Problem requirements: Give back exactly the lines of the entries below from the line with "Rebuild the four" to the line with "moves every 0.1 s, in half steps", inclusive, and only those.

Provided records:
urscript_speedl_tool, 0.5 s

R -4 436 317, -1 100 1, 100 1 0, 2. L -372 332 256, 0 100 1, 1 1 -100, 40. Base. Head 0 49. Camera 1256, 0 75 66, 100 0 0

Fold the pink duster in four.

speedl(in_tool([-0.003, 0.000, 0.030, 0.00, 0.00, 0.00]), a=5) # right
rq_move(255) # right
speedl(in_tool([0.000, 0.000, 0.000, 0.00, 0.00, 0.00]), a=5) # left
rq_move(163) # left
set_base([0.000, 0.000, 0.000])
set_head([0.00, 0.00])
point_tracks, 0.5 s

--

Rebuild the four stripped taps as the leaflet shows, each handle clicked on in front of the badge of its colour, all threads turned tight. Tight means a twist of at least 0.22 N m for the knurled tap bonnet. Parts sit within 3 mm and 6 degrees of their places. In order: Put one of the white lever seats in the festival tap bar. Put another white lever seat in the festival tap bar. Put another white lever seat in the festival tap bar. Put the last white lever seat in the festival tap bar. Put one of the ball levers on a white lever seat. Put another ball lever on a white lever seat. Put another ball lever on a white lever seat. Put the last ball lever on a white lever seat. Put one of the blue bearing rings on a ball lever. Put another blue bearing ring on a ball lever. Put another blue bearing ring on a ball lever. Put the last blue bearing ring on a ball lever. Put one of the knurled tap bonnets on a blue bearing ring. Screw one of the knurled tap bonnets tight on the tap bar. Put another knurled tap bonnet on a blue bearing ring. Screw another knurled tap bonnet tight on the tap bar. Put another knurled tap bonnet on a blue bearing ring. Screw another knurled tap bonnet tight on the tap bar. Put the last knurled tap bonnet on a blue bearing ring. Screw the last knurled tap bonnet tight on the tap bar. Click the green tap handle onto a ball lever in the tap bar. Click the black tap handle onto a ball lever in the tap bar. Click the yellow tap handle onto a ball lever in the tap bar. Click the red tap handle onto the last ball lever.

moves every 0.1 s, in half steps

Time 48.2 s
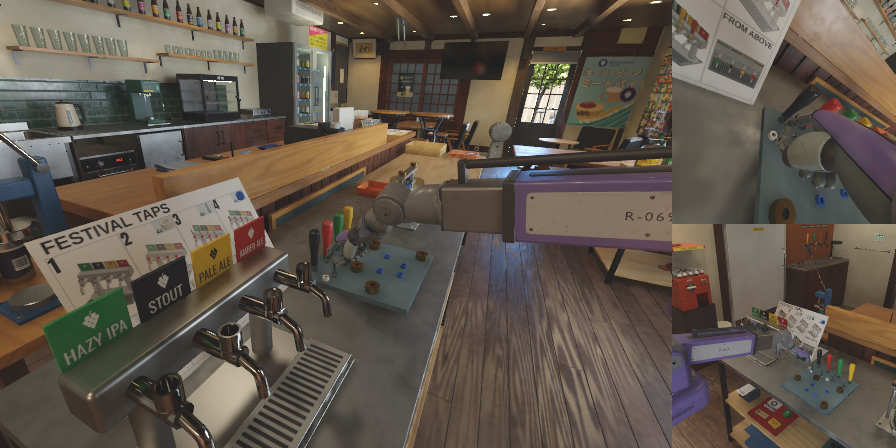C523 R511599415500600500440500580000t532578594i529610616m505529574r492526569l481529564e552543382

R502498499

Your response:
Rebuild the four stripped taps as the leaflet shows, each handle clicked on in front of the badge of its colour, all threads turned tight. Tight means a twist of at least 0.22 N m for the knurled tap bonnet. Parts sit within 3 mm and 6 degrees of their places. In order: Put one of the white lever seats in the festival tap bar. Put another white lever seat in the festival tap bar. Put another white lever seat in the festival tap bar. Put the last white lever seat in the festival tap bar. Put one of the ball levers on a white lever seat. Put another ball lever on a white lever seat. Put another ball lever on a white lever seat. Put the last ball lever on a white lever seat. Put one of the blue bearing rings on a ball lever. Put another blue bearing ring on a ball lever. Put another blue bearing ring on a ball lever. Put the last blue bearing ring on a ball lever. Put one of the knurled tap bonnets on a blue bearing ring. Screw one of the knurled tap bonnets tight on the tap bar. Put another knurled tap bonnet on a blue bearing ring. Screw another knurled tap bonnet tight on the tap bar. Put another knurled tap bonnet on a blue bearing ring. Screw another knurled tap bonnet tight on the tap bar. Put the last knurled tap bonnet on a blue bearing ring. Screw the last knurled tap bonnet tight on the tap bar. Click the green tap handle onto a ball lever in the tap bar. Click the black tap handle onto a ball lever in the tap bar. Click the yellow tap handle onto a ball lever in the tap bar. Click the red tap handle onto the last ball lever.

moves every 0.1 s, in half steps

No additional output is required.